We check the performance of the method by computing the resulting (group) false discovery proportion (gFDP) and power.

n.selected    <- length(result$selected)
true.relevant <- names(group.id)[ind.relevant]
truepos       <- intersect(result$selected, true.relevant)

n.truepos  <- length(truepos)
n.falsepos <- n.selected - n.truepos

gFDP <- n.falsepos / max(1, n.selected)
pow <- n.truepos / length(true.relevant)

print(paste("gFDP =", gFDP))

[1] “gFDP = 0.0909090909090909”

print(paste("Power =", pow))

[1] “Power = 1”

We see that the method indeed did not exceed the target gFDR, while maintaining a high power.

Lambda sequence

Multiple ways to select the regularizing sequence \(\lambda\) are available.

If a group structure with little correlation between groups can be assumed (i.e., groups in the standardized model matrix are nearly orthogonal), then we suggest to use the sequence chiMean, which is the default.

When groups of predictors cannot be assumed to be nearly orthogonal then the Monte Carlo based sequences chiMC and gaussianMC might be advantageous. However this will increase the computation time significantly.
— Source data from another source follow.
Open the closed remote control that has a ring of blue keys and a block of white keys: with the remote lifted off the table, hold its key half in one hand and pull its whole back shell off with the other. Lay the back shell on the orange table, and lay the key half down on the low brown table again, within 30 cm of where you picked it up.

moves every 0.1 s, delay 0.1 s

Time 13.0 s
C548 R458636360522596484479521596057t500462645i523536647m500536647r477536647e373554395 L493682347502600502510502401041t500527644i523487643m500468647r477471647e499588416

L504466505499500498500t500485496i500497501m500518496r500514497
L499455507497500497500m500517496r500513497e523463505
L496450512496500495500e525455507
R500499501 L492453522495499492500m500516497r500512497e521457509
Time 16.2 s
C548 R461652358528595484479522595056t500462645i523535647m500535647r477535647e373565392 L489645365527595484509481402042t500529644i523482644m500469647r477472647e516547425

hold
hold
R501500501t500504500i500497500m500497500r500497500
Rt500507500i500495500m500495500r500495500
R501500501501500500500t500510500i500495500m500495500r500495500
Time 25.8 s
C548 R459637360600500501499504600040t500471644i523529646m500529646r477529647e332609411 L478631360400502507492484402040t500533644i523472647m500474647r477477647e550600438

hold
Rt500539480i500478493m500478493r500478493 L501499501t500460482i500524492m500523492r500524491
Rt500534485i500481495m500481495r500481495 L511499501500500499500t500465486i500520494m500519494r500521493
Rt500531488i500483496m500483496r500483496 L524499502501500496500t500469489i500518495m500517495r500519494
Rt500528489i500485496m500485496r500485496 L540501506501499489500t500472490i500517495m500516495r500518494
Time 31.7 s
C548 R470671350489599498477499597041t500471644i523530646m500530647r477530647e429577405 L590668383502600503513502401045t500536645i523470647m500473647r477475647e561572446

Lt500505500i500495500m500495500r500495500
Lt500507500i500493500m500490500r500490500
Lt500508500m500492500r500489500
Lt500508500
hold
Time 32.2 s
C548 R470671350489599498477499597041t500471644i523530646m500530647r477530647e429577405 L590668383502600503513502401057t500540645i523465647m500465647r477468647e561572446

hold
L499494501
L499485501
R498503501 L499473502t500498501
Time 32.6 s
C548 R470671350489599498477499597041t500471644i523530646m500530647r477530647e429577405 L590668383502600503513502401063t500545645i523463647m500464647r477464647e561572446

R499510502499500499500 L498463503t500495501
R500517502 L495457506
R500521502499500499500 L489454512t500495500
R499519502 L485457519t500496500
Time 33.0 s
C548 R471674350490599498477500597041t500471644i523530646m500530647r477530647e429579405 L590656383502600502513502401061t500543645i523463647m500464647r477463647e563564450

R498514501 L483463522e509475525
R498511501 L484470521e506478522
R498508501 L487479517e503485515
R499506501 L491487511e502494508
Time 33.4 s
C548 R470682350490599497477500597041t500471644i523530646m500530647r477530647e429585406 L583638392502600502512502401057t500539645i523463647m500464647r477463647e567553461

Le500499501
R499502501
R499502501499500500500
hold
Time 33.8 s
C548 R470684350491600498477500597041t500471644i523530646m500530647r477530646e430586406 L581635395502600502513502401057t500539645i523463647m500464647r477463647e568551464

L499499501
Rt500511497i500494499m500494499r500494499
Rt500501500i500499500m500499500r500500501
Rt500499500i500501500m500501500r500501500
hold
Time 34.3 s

The sequences chiOrthoMean and chiOrthoMax can be used together with the options orthogonalize=FALSE and normalize=FALSE, when the columns of the model matrix are exactly orthogonal to each other.

Alternatively, any non-increasing sequence of appropriate length can be used. However, we do not suggest to use any other sequences unless you are an expert on the (Group) SLOPE method.